Casou-se, em 1946, com o grande amor da sua
vida, a sua esposa eterna, a quem dedicou
dezenas de livros e de poemas: Luz López
Alegre, falecida em 2006.
Benedetti tornou-se, em 1949, membro do conselho de redacção da Número,
uma das revistas mais conceituadas na época.
Além disso,
dirigiu a revista literária Marginalia,
em 1948, e publicou o volume de ensaios
Peripecias y Novela. Mais tarde, em
1960, é editado La Trégua, romance
adoptado ao cinema pelo realizador Sérgio
Rénan.
Colaborou em diversos jornais, tendo dirigido entre 1968 e 1971 o
Centro de Pesquisas Literárias da Casa de
las Américas, de Havana (Cuba) do qual
foi membro fundador.
Além disso, participou empenhada e activamente na vida política uruguaia
e, em 1971, foi nomeado director do
Departamento de Literatura Hispanoamericana
na Faculdade de Humanidades e Ciências da
Universidade da República de Montevideu.
Após o Golpe de Estado de 27 de Junho de
1973, Mário Benedetti renunciou ao cargo na
Universidade, tendo partido para o exílio,
primeiro para Buenos Aires, onde foi
ameaçado de morte, posteriormente, para o
Peru, onde foi detido e deportado.

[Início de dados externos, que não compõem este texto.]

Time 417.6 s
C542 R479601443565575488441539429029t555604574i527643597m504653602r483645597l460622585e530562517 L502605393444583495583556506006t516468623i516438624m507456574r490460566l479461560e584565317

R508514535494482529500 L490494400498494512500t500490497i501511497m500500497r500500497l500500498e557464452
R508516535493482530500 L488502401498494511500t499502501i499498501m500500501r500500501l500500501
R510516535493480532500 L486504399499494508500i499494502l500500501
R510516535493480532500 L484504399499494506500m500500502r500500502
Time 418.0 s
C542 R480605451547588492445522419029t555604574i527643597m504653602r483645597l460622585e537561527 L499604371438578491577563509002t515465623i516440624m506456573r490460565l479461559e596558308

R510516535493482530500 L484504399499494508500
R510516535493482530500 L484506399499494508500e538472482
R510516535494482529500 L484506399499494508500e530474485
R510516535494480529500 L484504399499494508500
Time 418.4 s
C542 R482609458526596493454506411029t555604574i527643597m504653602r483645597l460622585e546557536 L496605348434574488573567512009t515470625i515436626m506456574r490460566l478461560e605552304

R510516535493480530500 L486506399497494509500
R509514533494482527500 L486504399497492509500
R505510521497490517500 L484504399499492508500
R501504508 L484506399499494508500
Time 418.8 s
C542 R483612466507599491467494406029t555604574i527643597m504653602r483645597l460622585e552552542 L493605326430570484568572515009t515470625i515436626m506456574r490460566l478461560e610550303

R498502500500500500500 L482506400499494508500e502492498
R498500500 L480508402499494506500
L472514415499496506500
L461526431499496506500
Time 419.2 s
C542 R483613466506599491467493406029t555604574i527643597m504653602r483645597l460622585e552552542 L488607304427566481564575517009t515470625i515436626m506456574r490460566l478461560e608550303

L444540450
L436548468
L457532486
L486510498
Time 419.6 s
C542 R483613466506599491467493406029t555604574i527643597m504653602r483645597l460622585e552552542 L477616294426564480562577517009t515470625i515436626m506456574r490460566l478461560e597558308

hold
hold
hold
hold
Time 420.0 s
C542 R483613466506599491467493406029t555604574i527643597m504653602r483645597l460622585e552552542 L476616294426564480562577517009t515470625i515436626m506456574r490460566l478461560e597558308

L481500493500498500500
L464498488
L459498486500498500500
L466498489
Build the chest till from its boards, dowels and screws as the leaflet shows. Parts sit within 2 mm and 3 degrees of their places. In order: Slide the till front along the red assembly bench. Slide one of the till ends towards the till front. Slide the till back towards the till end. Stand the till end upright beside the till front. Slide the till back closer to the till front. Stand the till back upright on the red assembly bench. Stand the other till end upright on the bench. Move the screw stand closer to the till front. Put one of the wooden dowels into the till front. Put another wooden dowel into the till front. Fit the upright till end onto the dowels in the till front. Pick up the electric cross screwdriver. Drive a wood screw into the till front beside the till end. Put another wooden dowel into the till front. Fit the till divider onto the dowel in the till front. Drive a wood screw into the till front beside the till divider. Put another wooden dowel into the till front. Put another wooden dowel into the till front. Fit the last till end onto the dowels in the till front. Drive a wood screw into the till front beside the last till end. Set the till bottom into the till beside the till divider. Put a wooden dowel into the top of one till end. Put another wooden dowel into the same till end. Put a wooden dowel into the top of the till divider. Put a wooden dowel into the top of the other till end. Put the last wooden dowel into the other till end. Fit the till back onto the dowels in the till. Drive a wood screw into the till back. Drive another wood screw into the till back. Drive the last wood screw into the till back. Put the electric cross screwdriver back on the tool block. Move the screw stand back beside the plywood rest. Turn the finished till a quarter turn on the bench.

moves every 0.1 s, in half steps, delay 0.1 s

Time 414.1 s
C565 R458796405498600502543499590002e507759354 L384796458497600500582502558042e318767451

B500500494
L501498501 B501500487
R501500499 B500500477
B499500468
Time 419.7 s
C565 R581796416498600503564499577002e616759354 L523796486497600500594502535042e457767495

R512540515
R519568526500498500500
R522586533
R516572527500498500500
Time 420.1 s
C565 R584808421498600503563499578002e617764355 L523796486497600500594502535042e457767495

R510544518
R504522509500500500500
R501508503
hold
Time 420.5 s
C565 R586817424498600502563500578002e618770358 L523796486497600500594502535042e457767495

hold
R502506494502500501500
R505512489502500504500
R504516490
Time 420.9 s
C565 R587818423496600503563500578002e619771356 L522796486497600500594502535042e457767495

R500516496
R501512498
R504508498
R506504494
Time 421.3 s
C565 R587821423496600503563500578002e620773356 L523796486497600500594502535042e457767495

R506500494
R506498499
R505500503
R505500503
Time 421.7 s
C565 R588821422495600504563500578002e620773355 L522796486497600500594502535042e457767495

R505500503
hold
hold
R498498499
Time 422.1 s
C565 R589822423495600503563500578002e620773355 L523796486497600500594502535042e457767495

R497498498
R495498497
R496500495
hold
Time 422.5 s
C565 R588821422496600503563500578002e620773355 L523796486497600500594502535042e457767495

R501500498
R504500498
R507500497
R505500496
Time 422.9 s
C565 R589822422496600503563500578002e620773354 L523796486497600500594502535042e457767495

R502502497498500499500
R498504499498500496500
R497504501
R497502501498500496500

Em 1976,
escolheu Cuba como destino, onde viveu
durante quatro anos, rumando depois a
Espanha, mais concretamente, a Madrid.
Aliás, este último país foi considerado como
um espaço privilegiado, o seu lar adoptivo.
Regressou ao Uruguai em 1983, iniciando o que autodenominou como período
de “desexílio”, motivo de muitas obras.
Nesta esteira, afirmou o autor:
“El exilio es el aprendizaje de la
vergüenza. El desexilio, una provincia de la
melancolia”. Do seu país natal, salienta a
mudança, após a ditadura, paralelamente ao
seu próprio amadurecimento depois de ter
vivido em quatro países tão distintos: “De
los gobiernos no se aprende nada, pero de la
gente de la calle yo aprendí mucho y
entonces volví diferente, más maduro, otra
persona, aunque siempre con el arraigo de mi
ciudad”.
No entanto, foi o exílio que lhe permitiu atravessar todas as fronteiras e
adquirir uma dimensão universal, sendo um
dos temas que impregna diversas obras suas.
Um exílio que pode ser exterior ou interior,
adquirindo, por vezes, uma dimensão
ontológica que ultrapassa o circunstancial.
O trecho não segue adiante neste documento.